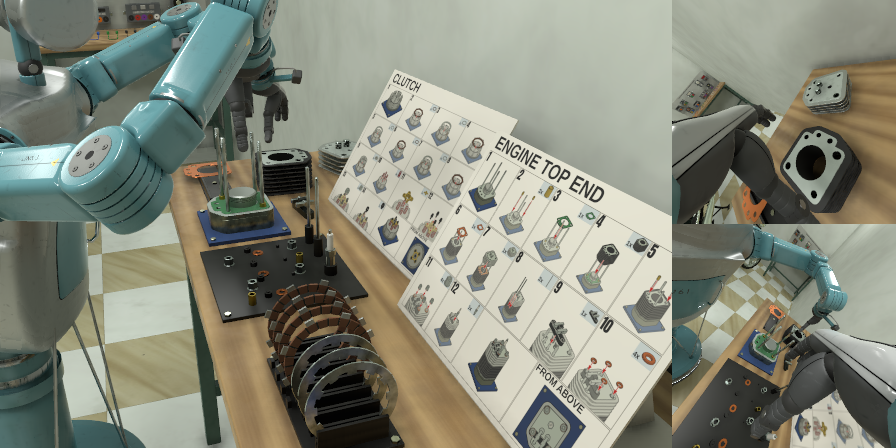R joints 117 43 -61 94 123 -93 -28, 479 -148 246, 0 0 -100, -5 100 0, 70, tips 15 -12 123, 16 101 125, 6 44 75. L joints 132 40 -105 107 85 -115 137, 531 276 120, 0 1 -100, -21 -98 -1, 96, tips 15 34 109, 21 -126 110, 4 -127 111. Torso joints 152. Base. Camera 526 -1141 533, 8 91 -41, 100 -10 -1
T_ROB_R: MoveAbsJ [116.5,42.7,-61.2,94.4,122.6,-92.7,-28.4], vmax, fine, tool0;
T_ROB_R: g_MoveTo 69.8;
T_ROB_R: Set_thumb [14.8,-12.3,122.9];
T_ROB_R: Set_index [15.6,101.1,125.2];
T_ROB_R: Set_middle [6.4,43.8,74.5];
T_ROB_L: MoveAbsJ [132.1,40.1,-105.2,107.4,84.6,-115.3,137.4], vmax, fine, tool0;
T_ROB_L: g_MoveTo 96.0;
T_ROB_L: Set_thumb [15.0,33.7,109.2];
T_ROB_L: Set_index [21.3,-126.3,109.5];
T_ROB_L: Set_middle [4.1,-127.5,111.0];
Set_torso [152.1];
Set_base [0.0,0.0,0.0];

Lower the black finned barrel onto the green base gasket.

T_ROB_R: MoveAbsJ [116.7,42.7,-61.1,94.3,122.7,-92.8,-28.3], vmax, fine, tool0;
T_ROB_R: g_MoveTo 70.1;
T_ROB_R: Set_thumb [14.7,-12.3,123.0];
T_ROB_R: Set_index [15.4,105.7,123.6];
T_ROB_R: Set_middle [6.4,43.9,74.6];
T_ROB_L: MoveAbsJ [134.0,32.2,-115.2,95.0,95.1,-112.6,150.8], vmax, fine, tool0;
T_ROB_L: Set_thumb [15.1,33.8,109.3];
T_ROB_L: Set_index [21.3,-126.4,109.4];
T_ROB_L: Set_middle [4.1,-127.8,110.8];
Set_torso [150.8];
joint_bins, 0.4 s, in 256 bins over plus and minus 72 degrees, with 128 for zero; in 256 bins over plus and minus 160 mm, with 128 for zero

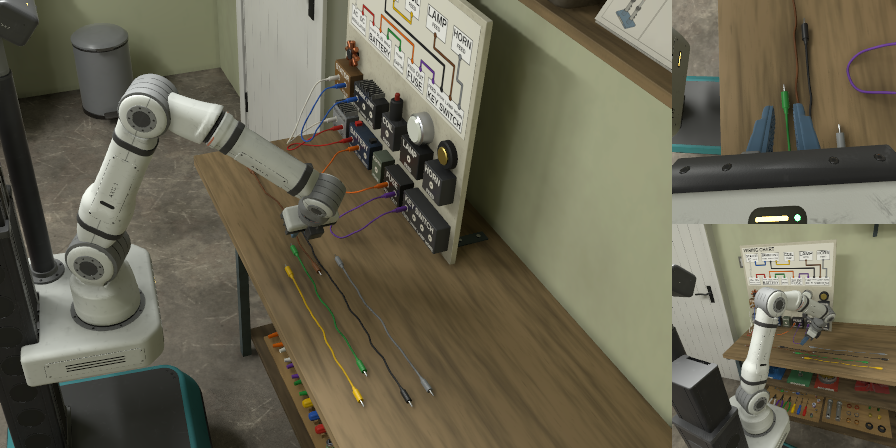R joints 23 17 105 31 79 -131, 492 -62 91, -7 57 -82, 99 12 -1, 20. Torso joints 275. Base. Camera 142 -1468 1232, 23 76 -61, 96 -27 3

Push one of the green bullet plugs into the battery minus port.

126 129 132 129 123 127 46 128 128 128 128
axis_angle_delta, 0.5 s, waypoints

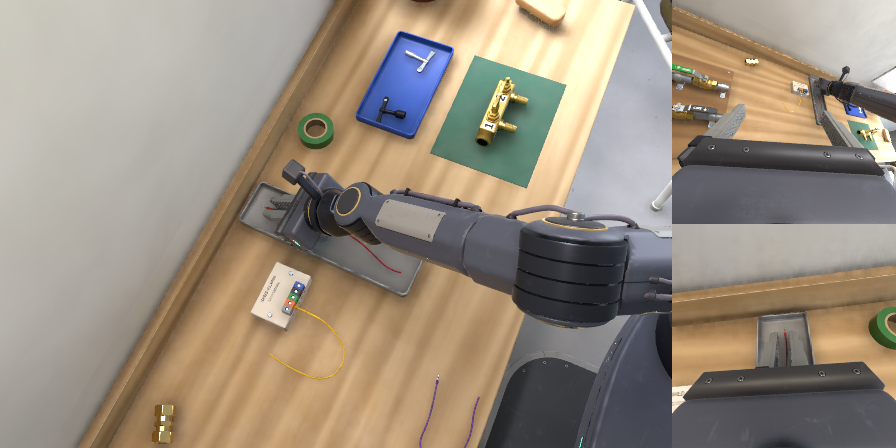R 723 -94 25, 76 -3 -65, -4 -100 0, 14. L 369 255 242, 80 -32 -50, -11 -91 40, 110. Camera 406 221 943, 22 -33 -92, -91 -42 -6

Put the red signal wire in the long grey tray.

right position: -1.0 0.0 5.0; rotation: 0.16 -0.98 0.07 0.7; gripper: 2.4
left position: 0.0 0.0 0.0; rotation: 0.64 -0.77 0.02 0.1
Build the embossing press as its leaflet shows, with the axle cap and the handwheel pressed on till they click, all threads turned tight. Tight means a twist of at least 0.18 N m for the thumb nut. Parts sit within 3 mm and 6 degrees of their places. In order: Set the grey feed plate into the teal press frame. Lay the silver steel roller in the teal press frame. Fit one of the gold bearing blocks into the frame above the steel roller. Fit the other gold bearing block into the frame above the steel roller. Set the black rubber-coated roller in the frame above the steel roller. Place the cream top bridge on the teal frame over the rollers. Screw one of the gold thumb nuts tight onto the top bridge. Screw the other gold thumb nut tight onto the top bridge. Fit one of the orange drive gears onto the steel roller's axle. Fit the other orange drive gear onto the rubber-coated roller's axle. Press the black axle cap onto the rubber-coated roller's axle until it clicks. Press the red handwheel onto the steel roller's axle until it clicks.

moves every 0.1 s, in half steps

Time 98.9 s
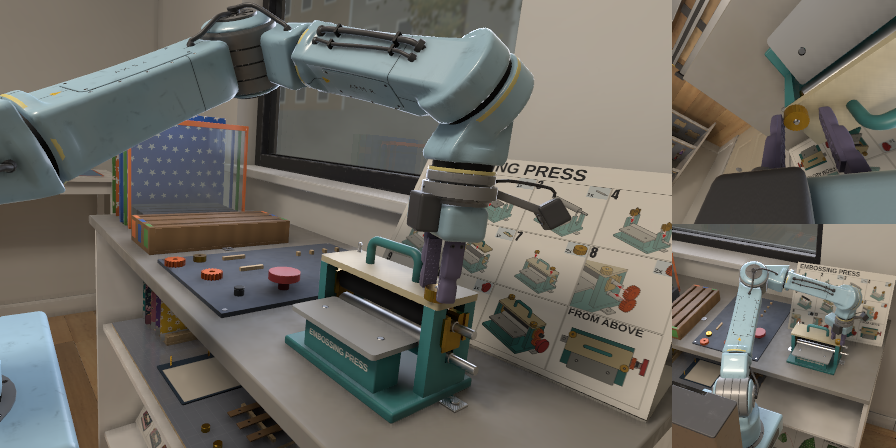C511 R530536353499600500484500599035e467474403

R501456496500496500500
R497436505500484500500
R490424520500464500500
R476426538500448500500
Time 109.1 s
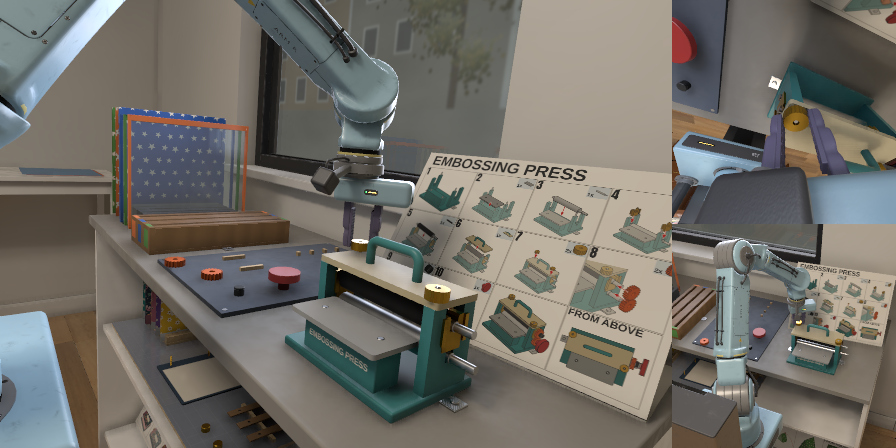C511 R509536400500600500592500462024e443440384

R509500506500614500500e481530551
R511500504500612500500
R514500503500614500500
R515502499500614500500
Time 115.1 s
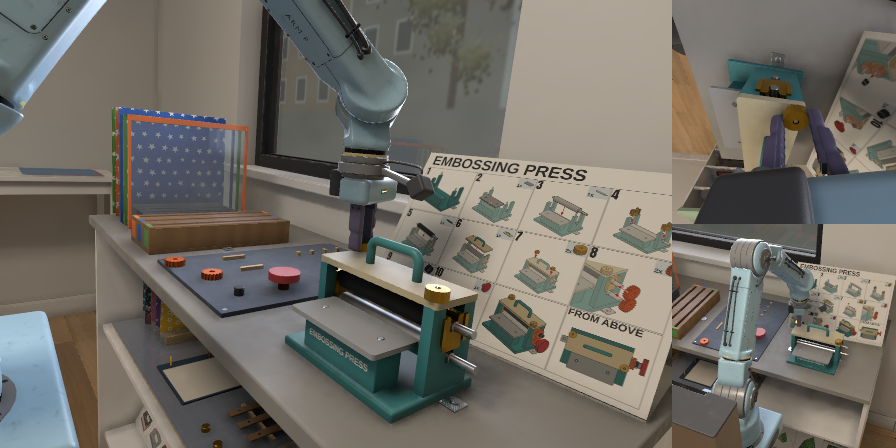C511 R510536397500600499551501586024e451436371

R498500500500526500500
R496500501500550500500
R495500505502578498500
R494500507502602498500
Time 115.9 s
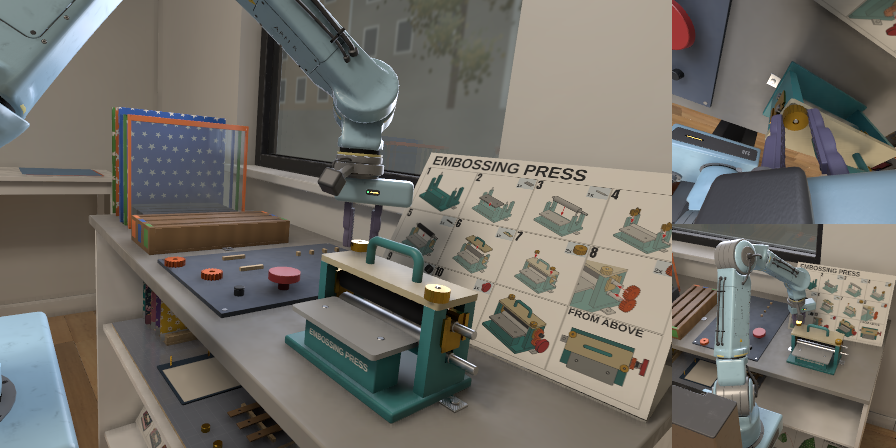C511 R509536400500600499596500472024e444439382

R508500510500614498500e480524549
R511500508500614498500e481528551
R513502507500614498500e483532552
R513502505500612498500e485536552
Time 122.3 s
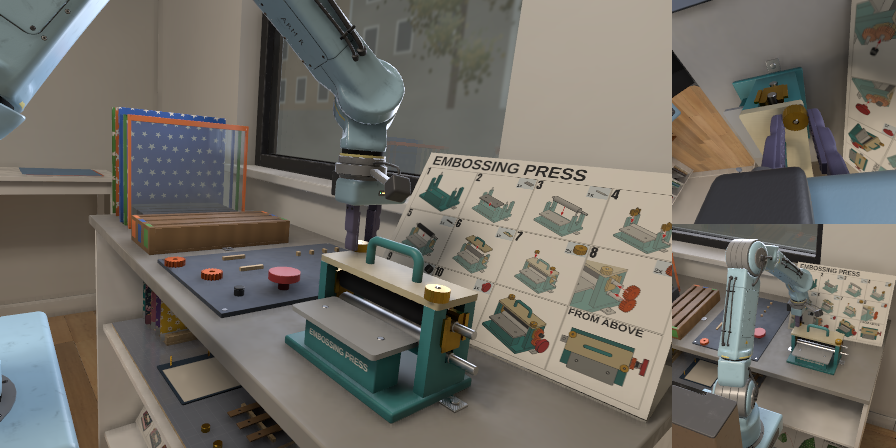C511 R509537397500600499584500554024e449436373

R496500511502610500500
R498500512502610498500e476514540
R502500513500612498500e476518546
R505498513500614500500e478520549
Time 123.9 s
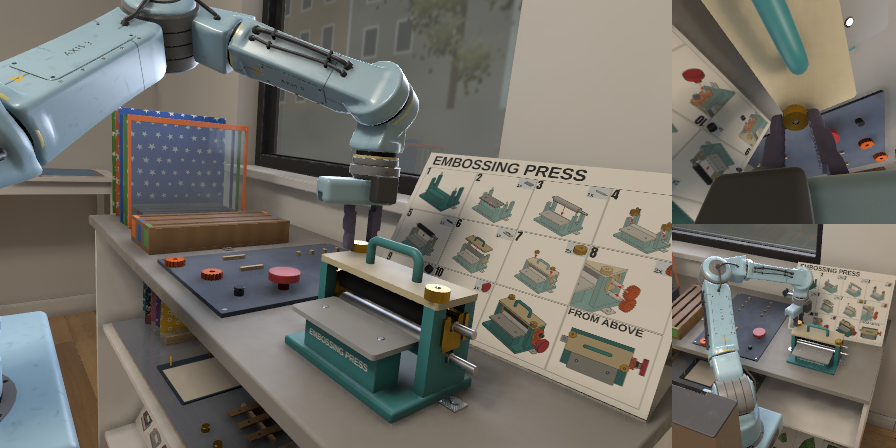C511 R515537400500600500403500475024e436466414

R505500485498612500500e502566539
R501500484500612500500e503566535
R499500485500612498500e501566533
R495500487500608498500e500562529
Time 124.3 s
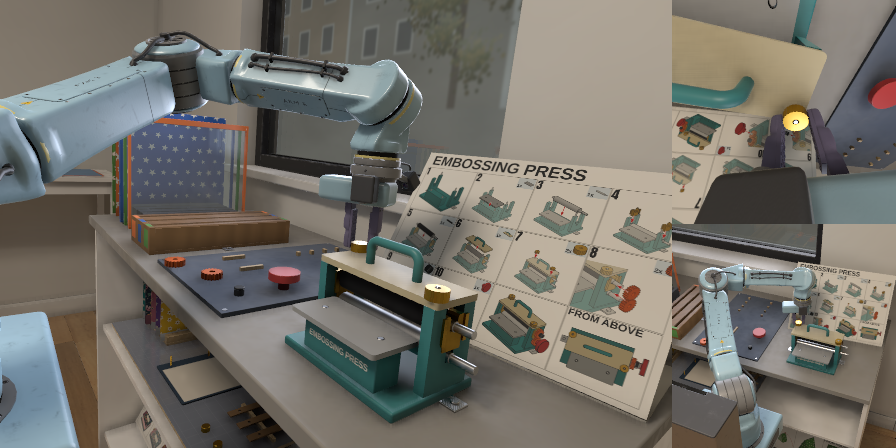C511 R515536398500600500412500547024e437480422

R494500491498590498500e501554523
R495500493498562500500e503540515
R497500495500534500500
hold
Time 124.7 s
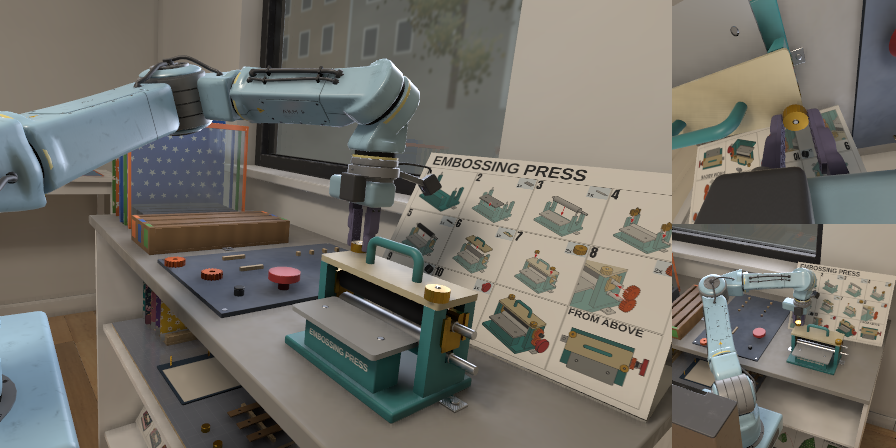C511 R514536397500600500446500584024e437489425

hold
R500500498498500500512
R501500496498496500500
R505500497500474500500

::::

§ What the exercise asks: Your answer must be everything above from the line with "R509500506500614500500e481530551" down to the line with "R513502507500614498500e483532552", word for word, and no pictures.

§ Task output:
R509500506500614500500e481530551
R511500504500612500500
R514500503500614500500
R515502499500614500500
Time 115.1 s
C511 R510536397500600499551501586024e451436371

R498500500500526500500
R496500501500550500500
R495500505502578498500
R494500507502602498500
Time 115.9 s
C511 R509536400500600499596500472024e444439382

R508500510500614498500e480524549
R511500508500614498500e481528551
R513502507500614498500e483532552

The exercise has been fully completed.